Será que os bons tempos da franquia voltarão?


Fervendo!
Muitos jogadores (pelo menos aqui em nossa redação!) consideram o Pro Evolution Soccer 2009 um dos melhores do games de futebol de todos os tempos. Com uma jogabilidade agradável, com ele você sempre tinha diversão garantida.
Porém, mesmo com os fãs satisfeitos, a Konami quis “reinventar” a franquia, plano que acabou fracassando. O pior: isso deixou todo o mercado de mão beijada para o seu principal concorrente:FIFA, da EA Sports.

Agora, a empresa tenta voltar com força. Essa semana ocorreu o anúncio oficial do novo PES 2013 e, junto com um trailer, algumas informações sobre o game foram reveladas. Mudanças pedidas pelos gamers finalmente serão atendidas – pelo menos é o que a Konami diz – e muitas novidades vêm por aí.
Características reais
Um dos pontos em FIFA 12 que mais agradam aos jogadores é a realidade de movimentos copiada de alguns dos atletas mais famosos do mundo. Pois segundo a Konami, isso deve aparecer de forma inovadora também no novo PES 2013 com o PlayerID.
Além das feições, no game você deve encontrar os dribles e estilo de jogo também recriados. O recurso inclusive é mostrado no trailer divulgado pela empresa. No vídeo, você consegue ver o craque-modelo-astro-galáctico Cristiano Ronaldo se transformando de atleta real, a jogador do novo PES.
Ainda de acordo com a companhia, este jogo deve focar muito no talento dos atletas – no que seria, nas palavras da empresa "a recriação mais fiel do futebol moderno feita até hoje" (the most faithful recreation of modern day football to date).
Cristiano Ronaldo é a grande estrela do game
Se haverá foco no talento, talvez a marcação excessivamente chata de PES 2012 seja relaxada, e você possa voltar a conseguir fazer gols durante as partidas.
A bola é minha!
Falando em jogabilidade, PES 2013 deve trazer também várias alterações nesse sentido. No novo game a Konami deve introduzir o novo sistema PES FullControl (PES FC), algo que pode ser uma nova maneira de se controlar os atletas dentro de campo.
As novidades prometem muitas mudanças nas partidas uma vez que com esse novo esquema de jogabilidade você será capaz de ter “controle total da bola”. Ou seja, mais do que  nunca os dribles, chutes a gol e habilidades mostradas em campo poderão ser comandadas pelo gamer.
Agora você terá liberdade de controle, com os atletas recebendo a bola de várias maneiras diferentes, executando passes variados e realizando arremates totalmente personalizados com você controlando força, curva e tudo mais como nunca antes visto.
Capa?
A liberdade de jogo também deve afetar os dribles, que serão bem mais elaborados. Dependendo da velocidade em que você fizer os comandos no controle, por exemplo, os movimentos também serão diferentes.
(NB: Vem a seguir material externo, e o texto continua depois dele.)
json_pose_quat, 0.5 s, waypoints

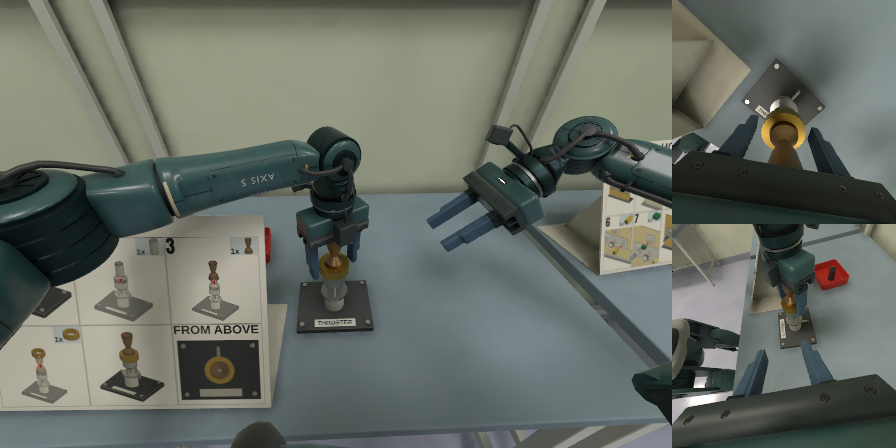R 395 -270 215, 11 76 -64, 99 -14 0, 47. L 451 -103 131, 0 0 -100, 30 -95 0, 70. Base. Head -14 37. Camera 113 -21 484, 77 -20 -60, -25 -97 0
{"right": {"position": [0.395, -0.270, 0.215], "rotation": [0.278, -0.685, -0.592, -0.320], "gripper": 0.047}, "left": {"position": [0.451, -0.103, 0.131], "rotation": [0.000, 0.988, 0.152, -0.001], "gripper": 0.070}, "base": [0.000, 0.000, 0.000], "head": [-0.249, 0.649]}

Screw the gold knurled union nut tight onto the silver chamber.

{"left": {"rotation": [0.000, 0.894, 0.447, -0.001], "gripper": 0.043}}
Até mesmo na tabelinha, o famoso “um, dois”, o gamer poderá fazer com que um dos atletas se movimente de maneira personalizada.
Jogadores mais inteligentes
A inteligência artificial dos atletas também vem sendo trabalhada com atenção no PES 2013. A nova ferramenta ProActive AI deve mudar a maneira como os jogadores se comportam dentro de campo.
Segundo informações divulgadas pela própria empresa, os desenvolvedores se juntaram a alguns fãs para identificar os acontecimentos mais irreais e que irritavam os gamers. A partir disso, o novo game vai trazer um balanço melhor na velocidade de recomposição da equipe, posicionamento defensivo dos atletas e organização tática para contra-ataques, por exemplo.
Além disso, como os controles serão mais “manuais” vamos dizer assim, características únicas de cada jogador serão guardadas pelo game. Assim, a maneira como você chuta ou passa uma bola com determinado atleta, por exemplo, será memorizada e ficará cada vez mais fácil de ser realizada.
Goleiros de verdade
Outra reclamação da galera com relação ao PES 2012 diz respeito à participação dos goleiros. A Konami diz ter ouvido os fãs e remodelou a maneira como os arqueiros devem jogar e isso deve começar também pela recriação dos atletas reais.
Isso porque além dos jogadores de linha, os goleiros mais famosos do mundo também terão as suas principais características recriadas dentro do game, como o jeito de defender determinados chutes.
Correndo de maneira fiel à realidade
Além disso, a reposição de bola também será um fator importante, uma vez que atletas com essa habilidade em especial poderão ajudar em contra-ataques, realizando lançamentos bem mais precisos.
Atenção regional
Se há pelo menos um fator em que o PES deve continuar na frente do FIFA, é a questão da atenção regional dada pelo game. Assim como percebemos nas suas últimas versões, o jogo continuará com a narração em português do lendário Silvio Luiz.
Além disso, se os campeonatos continuarem os mesmos, teremos também alguns times brasileiros, aqueles que participam da Libertadores da América de 2012, casos de Santos, Corinthians, Internacional, Vasco, Fluminense e Flamengo.
A verdade é que a Konami traz várias novidades – e muitas promessas – com o novo PES 2013. Será que os problemas serão resolvidos e o game conseguirá voltar a fazer frente à franquia FIFA?
Pro Evolution Soccer 2013 deve chegar no final do ano para Xbox 360, Playstation 3 e PC

Voltando com novidades e promoções

Oi pessoal tentarei postar mais postagens e a novidade é quem quer ser autor desse blog só comentar por que você quer ser autor e o que você sabe de blog valeu!!!!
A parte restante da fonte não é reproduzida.